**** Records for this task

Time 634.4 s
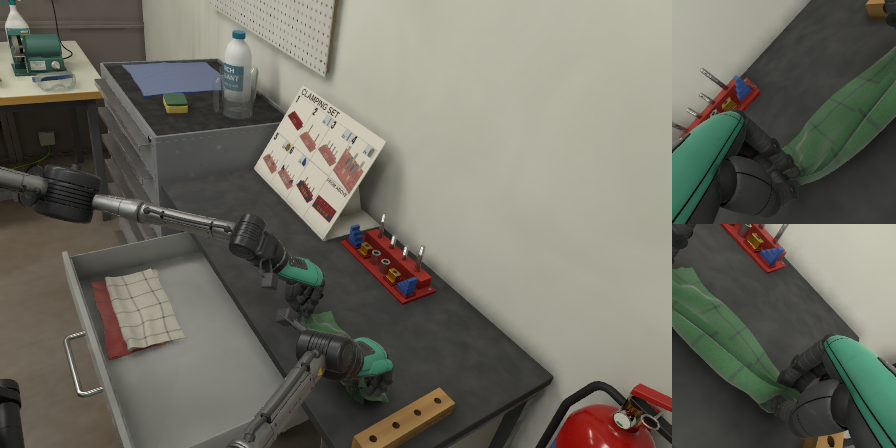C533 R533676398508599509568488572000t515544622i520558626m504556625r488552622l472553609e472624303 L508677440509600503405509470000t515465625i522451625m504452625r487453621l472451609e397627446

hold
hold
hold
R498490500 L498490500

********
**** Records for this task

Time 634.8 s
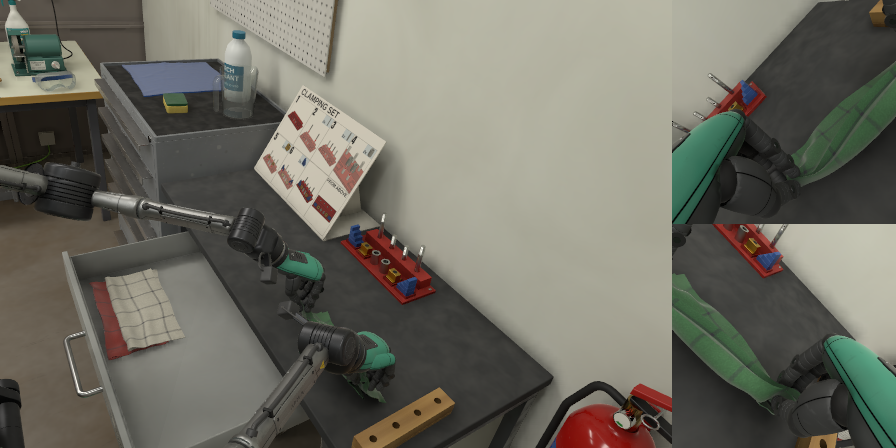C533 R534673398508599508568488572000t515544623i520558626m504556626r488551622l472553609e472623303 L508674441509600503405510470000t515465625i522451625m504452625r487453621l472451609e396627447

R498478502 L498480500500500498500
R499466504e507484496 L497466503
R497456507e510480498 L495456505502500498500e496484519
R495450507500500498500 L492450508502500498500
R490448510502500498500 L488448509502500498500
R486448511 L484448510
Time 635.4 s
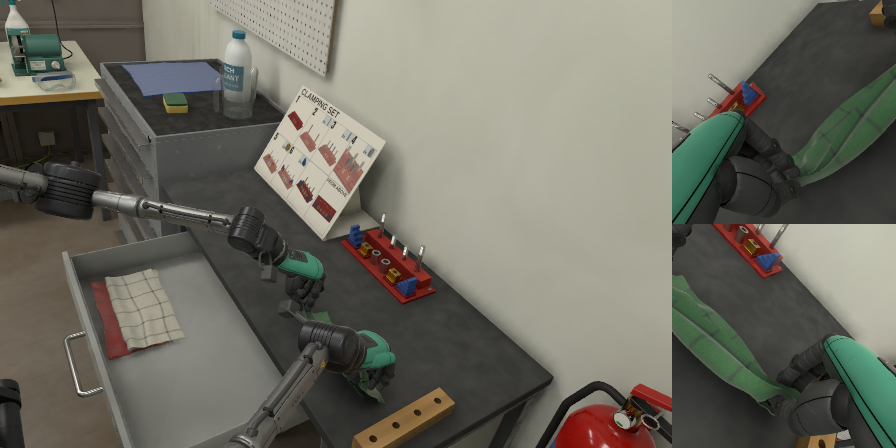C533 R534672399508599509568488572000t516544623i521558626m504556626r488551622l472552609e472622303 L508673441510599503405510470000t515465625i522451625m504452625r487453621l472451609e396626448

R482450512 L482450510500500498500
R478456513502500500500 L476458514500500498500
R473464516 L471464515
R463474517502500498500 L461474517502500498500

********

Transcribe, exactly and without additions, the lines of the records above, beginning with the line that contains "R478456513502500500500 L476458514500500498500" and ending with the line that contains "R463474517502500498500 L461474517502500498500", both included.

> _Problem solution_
R478456513502500500500 L476458514500500498500
R473464516 L471464515
R463474517502500498500 L461474517502500498500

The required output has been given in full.